Historischer Park Sukhothai, Sukhothai Historical Park

Historischer Park Sukhothai: Thailands stilles Welterbe neu entdecken

14.06.2026 - 20:26:15 | ad-hoc-news.de

Im Historischen Park Sukhothai, dem Sukhothai Historical Park in Sukhothai, Thailand, treffen Königsgeschichte, Stein-Buddhas und tropisches Licht aufeinander – warum dieser Ort deutsche Reisende besonders berührt.

Historischer Park Sukhothai, Sukhothai Historical Park, Thailand
Historischer Park Sukhothai, Sukhothai Historical Park, Thailand

Wenn am frühen Morgen die Nebelschwaden über den Lotusteichen hängen und die ersten Sonnenstrahlen die Gesichter der Buddha-Statuen vergolden, zeigt der Historische Park Sukhothai (Sukhothai Historical Park, sinngemäß „Glückliche Morgenröte“) seine leise, fast meditative Magie. Zwischen verfallenen Ziegelstupas, steinernen Säulenreihen und spiegelnden Wassergräben lässt sich hier in Sukhothai, Thailand, eine vergangene Königshauptstadt Schritt für Schritt neu entdecken – fernab der Hektik moderner Metropolen.

Historischer Park Sukhothai: Das ikonische Wahrzeichen von Sukhothai

Der Historische Park Sukhothai ist das wohl ikonischste Wahrzeichen der gleichnamigen Provinz Sukhothai in Nordthailand und gehört zu den wichtigsten archäologischen Stätten des Landes. Auf einem weitläufigen Gelände mit Tempelruinen, Stadtmauern, Wasserbecken und königlichen Relikten liegen die Überreste der Hauptstadt des historischen Sukhothai-Königreichs, das als eine der Wiegen der thailändischen Kultur gilt. Für Reisende aus Deutschland ist diese Stätte eine seltene Gelegenheit, in eine Epoche einzutauchen, die lange vor der Entstehung des modernen Nationalstaats Thailand und auch lange vor der Gründung des Deutschen Kaiserreichs im 19. Jahrhundert lag.

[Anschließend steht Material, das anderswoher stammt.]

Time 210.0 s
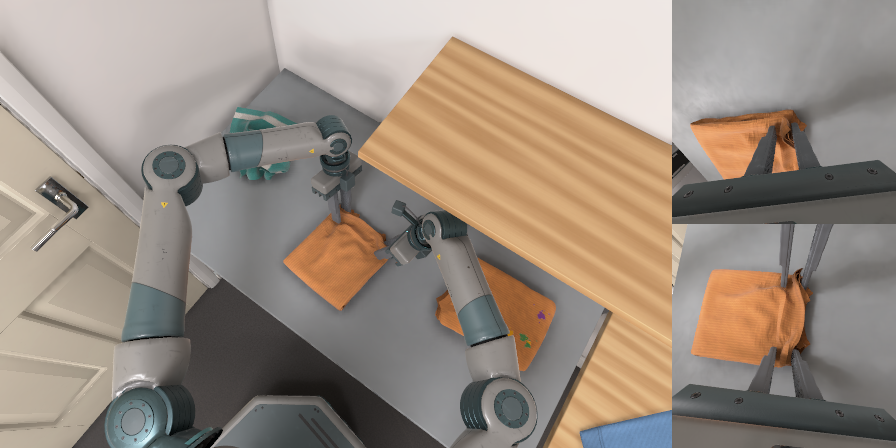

Die UNESCO führt den Historischen Park Sukhothai gemeinsam mit den benachbarten historischen Städten Si Satchanalai und Kamphaeng Phet als Welterbestätte. Damit wird die besondere Kombination aus Geschichte, Stadtkonzept, Kunst und Landschaftsschutz hervorgehoben. Die Ruinenstadt beeindruckt nicht durch Höhe oder pure Größe – sie ist deutlich niedriger als etwa der Kölner Dom –, sondern durch Harmonie: flache Tempelplattformen, elegante Stupas, von Wasser umgebene Klosteranlagen und sorgfältig angelegte Achsen schaffen einen Raum, der gleichermaßen religiös, politisch und ästhetisch gedacht wurde.

Wer durch den Park radelt oder zu Fuß geht, erlebt eine ungewöhnliche Stille. Zwischen Fahrrädern, die gemächlich über schmale Wege rollen, und Mönchen in safranfarbenen Gewändern, die an den Tempeln vorbeiziehen, entsteht eine Atmosphäre, die viele Reiseführer als eine der kontemplativsten Erfahrungen in ganz Thailand beschreiben. Für Besucher aus Mitteleuropa wirkt Sukhothai oft wie die asiatische Antwort auf eine antike Stadtlandschaft – nur mit tropischer Vegetation und buddhistischen Symbolwelten.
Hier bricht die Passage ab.